Related frameworks, such as AFFORD2ACT, modularize affordance-guided filtering, category-level keypoint construction, and lightweight transformer-gating policies. The AFFORD2ACT recipe details the joint training of vision-text affordance masks, semantic keypoint clustering, and compact transformer-gated control policies with less than 20 keypoints (38-D attention-bottleneck state), achieving 25 ms per-frame inference efficiency on a single NVIDIA RTX 3090 (Singh et al., 1 Oct 2025).
5. Empirical Evaluation and Benchmarks
MOKA is benchmarked on four two-stage tabletop manipulation domains:
- Table Wiping: eyeglass relocation, sweeping debris with broom
- Watch Cleaning: watch placement, ultrasonic cleaner activation
- Gift Preparation: fill box, place perfume
- Laptop Packing: unplug cable, close lid
Comparison with Code-as-Policies and VoxPoser yields the following per-subtask success rates (extract):
| Method | TW-1 | TW-2 | WC-1 | WC-2 | GP-1 | GP-2 | LP-1 | LP-2 |
|---|---|---|---|---|---|---|---|---|
| Code-as-Policies | 0.7 | 0.6 | 0.6 | 1.0 | 1.0 | 0.7 | 0.4 | 0.8 |
| VoxPoser | 0.6 | 0.0 | 0.6 | 0.8 | 1.0 | 0.6 | 0.5 | 0.8 |
| MOKA Zero-Shot | 0.6 | 0.6 | 0.7 | 1.0 | 1.0 | 0.7 | 0.5 | 0.8 |
| MOKA Distilled | 1.0 | 0.7 | 0.8 | 0.8 | 1.0 | 0.7 | 1.0 | 1.0 |
| MOKA In-Context | 0.9 | 0.9 | 0.9 | 1.0 | 1.0 | 0.9 | 1.0 | 0.9 |
A plausible implication is that distillation and in-context learning respectively yield robust improvements in subtask-level success, reducing the share of VLM-driven reasoning errors by over 50% compared to unprompted zero-shot operation.
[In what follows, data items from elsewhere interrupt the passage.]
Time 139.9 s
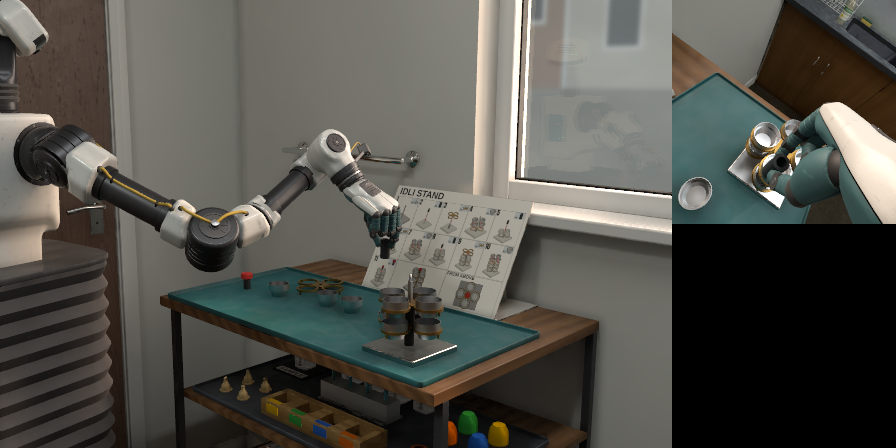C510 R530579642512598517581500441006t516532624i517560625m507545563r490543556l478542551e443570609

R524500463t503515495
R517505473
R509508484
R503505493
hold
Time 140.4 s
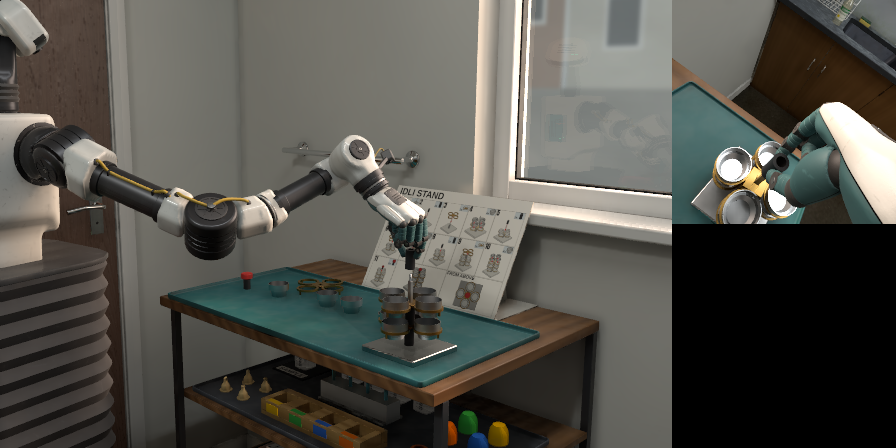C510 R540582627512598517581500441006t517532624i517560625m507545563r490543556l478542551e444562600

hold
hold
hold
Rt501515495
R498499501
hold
Robustness to object geometry, pose variation, and linguistic paraphrasing is demonstrated qualitatively (Liu et al., 2024).
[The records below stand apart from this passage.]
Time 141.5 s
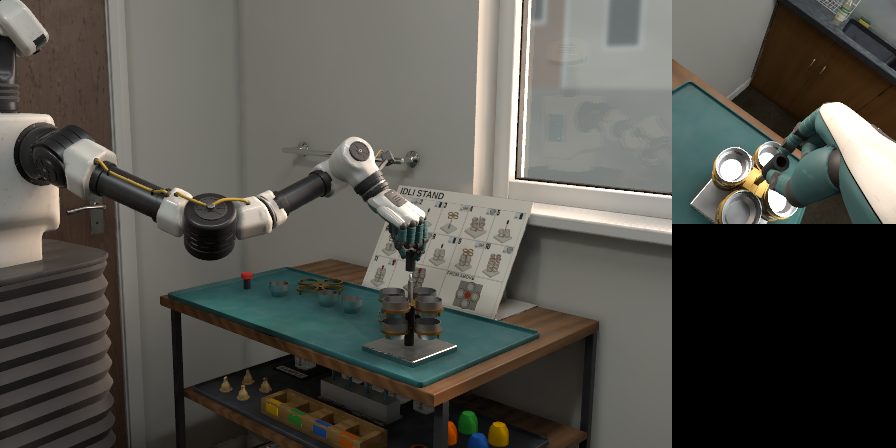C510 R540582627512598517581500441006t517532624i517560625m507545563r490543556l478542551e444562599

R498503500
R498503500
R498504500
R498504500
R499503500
AFFORD2ACT achieves an 82% success rate on unseen objects, categories, backgrounds, and distractors on comparable manipulation settings (Singh et al., 1 Oct 2025).
6. Limitations and Outlook
Limitations of the MOKA approach include:
- 2D spatial reasoning: Current VLMs operate on 2D image marks, constraining the manipulation to 4-DoF end-effector trajectories, which is insufficient for tasks requiring precise 6-DoF or bimanual coordination.
- API and real-time constraints: Use of proprietary VLM APIs (e.g., GPT-4V) introduces inference latency and operational cost.
- Generalization: While mark-based prompting and keypoint clustering mitigate dataset and instruction bias, fine-grained 3D affordance reasoning and dynamic contact manipulation remain challenging.
Future research directions include learning 6-DoF semantic keypoints, developing trainable visual prompt templates, and integrating physics-informed simulation or scene flow for contact-rich and dynamic interactions. Combining open-vocabulary mark-based keypoint systems with end-to-end trainable policies may further enhance generalization and autonomy (Liu et al., 2024, Singh et al., 1 Oct 2025).